Variational Inference
Published:
Summary: This note explains variational inference (VI) as a scalable alternative to MCMC for approximate Bayesian inference. It introduces entropy, cross-entropy, and KL divergence, then contrasts forward (zero-avoiding) vs. reverse (zero-forcing) KL. The ELBO is derived as a tractable optimization target, enabling posterior approximation via Monte Carlo estimation, reparameterization, and mini-batching.
Introduction
In Bayesian statistics, statistical inference often poses significant computational challenges, particularly due to the complexity and intractability of posterior distributions. In practical applications, especially with large datasets and complex model structures such as microsimulation models or variational autoencoders (VAEs), the posterior distribution cannot be derived analytically. As a result, researchers frequently resort to approximate inference techniques rather than pursuing exact solutions.
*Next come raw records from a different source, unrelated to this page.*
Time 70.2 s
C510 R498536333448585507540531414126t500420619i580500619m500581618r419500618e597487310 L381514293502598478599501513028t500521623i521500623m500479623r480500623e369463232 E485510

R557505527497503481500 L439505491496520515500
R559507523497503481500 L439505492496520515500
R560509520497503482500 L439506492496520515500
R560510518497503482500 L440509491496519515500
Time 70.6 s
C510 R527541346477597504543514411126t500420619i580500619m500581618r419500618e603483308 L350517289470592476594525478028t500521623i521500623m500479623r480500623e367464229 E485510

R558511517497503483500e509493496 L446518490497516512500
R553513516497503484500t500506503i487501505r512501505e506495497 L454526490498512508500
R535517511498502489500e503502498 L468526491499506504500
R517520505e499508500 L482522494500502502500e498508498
Among these, Markov Chain Monte Carlo (MCMC) methods are widely used due to their theoretical soundness. However, MCMC can be computationally intensive, slow to converge, and difficult to scale to large datasets. To address these limitations, variational inference (VI) has emerged as an efficient alternative. Variational methods transform the inference problem into an optimization problem, offering computational advantages similar to maximum a posteriori (MAP) estimation while maintaining reasonable approximation accuracy. This makes VI particularly appealing for large-scale applications.
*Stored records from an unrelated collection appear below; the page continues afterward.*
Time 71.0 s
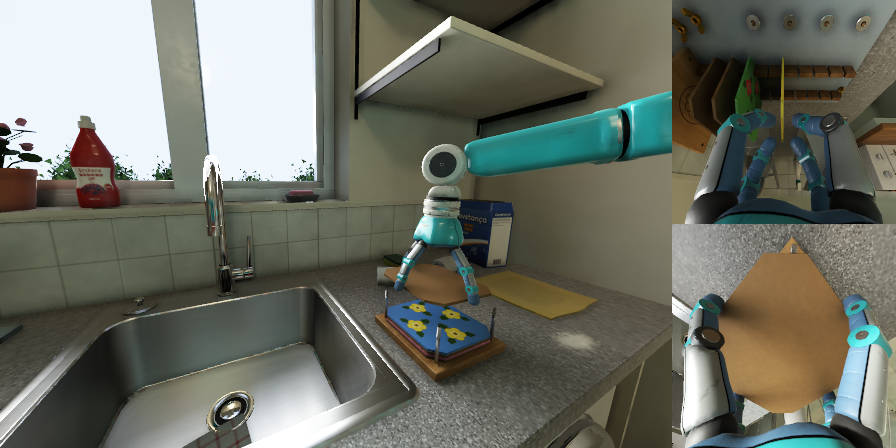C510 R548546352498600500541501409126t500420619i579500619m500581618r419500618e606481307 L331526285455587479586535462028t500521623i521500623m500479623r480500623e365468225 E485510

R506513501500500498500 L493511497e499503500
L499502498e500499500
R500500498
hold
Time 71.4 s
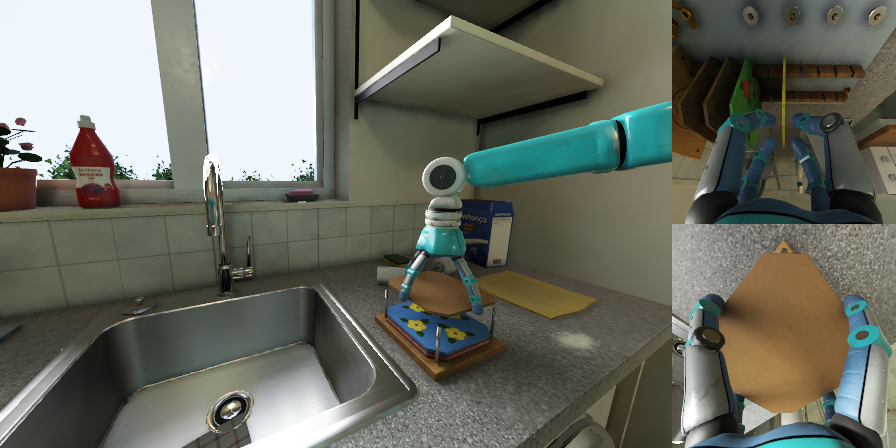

The core idea of variational inference is to approximate the true posterior distribution with a simpler, tractable distribution selected from a predefined family. To perform this approximation, one must first define a measure of similarity between the true posterior and the variational distribution—typically using the Kullback–Leibler (KL) divergence—as a criterion to guide the optimization.
Kullback-Leibler Divergence
In information theory, entropy is a fundamental concept used to quantify the average amount of information contained in a random variable $X$ with probability distribution $P$. It is defined as:
\[\mathbb{H}(P)=-\sum_{x\in X}P(x)\log P(x),\]where the summation is taken over the support of $X$. Entropy represents the expected amount of information (or uncertainty) associated with outcomes drawn from the distribution $P$.
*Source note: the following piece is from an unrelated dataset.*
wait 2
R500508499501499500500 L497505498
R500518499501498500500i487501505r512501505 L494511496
When we wish to measure the expected number of bits needed to encode samples from $P$ using a code optimized for a different distribution $Q$, we use cross-entropy, defined as:
\[\mathbb{H}(P,Q)=-\sum_{x\in X}P(x)\log Q(x),\]Cross-entropy penalizes the mismatch between the true distribution $P$ and the candidate distribution $Q$.
To formally quantify the divergence between two distributions $P$ and $Q$, we use the concept of relative entropy, more commonly known as the Kullback–Leibler (KL) divergence, defined as:
\[D_{KL}(P||Q)=\sum_{x\in X}P(x)\log \frac{P(x)}{Q(x)} =-\mathbb{H}(P)+\mathbb{H}(P,Q),\]where we can see KL-divergence is exactly the difference between entropy and cross entropy. ==In other words, the KL-divergence is the average extra amount of information required to encode the data using the candidate probability distribution instead of the actual distribution==.
We can easily extend the definition of continuous variable $X$ to the form:
\[D_{KL}(P||Q)=\int_{-\infty}^{\infty}p(x)\log \frac{p(x)}{q(x)}dx=\mathbb{E}_{x\sim p(X)}\left[\log \frac{p(x)}{q(x)}\right],\]where $P$ and $Q$ are probability distribution of the continuous random variable $X$ and $p$ and $q$ represent the probability density functions.
The KL-divergence is non-negative (Theorem 1.1 Gibbs’ Inequality), non-symmetric and is equal to $0$ or $\infty$ for two perfectly matching and non-matching distributions, respectively.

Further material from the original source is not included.